Underwater Retrogressive Slope Failure: Observations and Analyses
Publication: Journal of Geotechnical and Geoenvironmental Engineering
Volume 150, Issue 11
Abstract
This paper presents an analysis of an underwater retrogressive slope failure caused by the concurrent construction of a wharf access causeway and dredging near the end of the causeway for the wharf structure cofferdams. A cross section was developed along the causeway and analyzed to simulate the retrogressive slope failure using limit equilibrium analyses. The compound failure surface for the inverse stability analysis of each of the five retrogressive failure masses agrees with observations before, during, and after the failure. Soil stratigraphy is discussed and the mobilized undrained strength of the seabed clay underlying the causeway fill was estimated using an inverse analysis of each of the five failure masses. The inverse analysis shows that the concurrent dredging and causeway construction reduced the factor of safety (FoS) of the causeway underwater slope, which eventually initiated the retrogressive failure. The stability analyses show that the causeway construction contributed to the reduction of the FoS but dredging triggered the first slope failure, which started the retrogressive failure. Nevertheless, had dredging not occurred, a slope failure would still have occurred if the causeway construction had extended another 5 m from where the first slope failure occurred.
Practical Applications
There are several practical lessons from the slope failure discussed in this paper. First, in any slope modification, the existing soils in the area of construction should be sampled and tested.
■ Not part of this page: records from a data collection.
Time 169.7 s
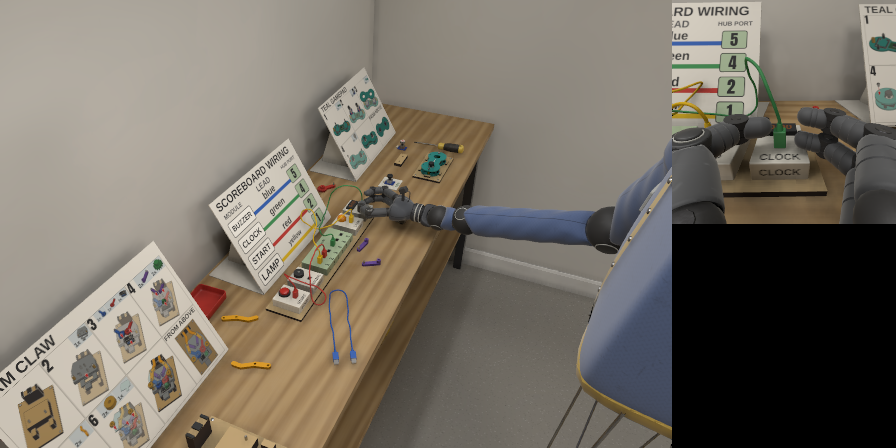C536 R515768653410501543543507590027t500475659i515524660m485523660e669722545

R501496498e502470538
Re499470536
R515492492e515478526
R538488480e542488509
Engineers and owners should be cautious of construction methods that make implicit assumptions about soil strength and/or other engineering characteristics. Even though gathering underwater geotechnical data is difficult, it is recommended to perform field tests to evaluate the shear strength of soil layers to perform slope stability analyses. Further, planned modifications to a slope that could destabilize it should be thoroughly analyzed, and such analyses should not be restricted to a circular failure surface. If possible, the construction sequence should be modified to reduce the extent to which the slope is destabilized. In this case, that would mean constructing the wharf before the causeway. Finally, construction should be monitored to verify that the proposed methods are working as intended. In this case, it was assumed that the rockfill would displace the marine clay when constructing the causeway. This should have been verified as filling progressed. Photographs of the dredged marine indicated a medium to medium stiff clay, which indicated that the clay was not as soft as anticipated.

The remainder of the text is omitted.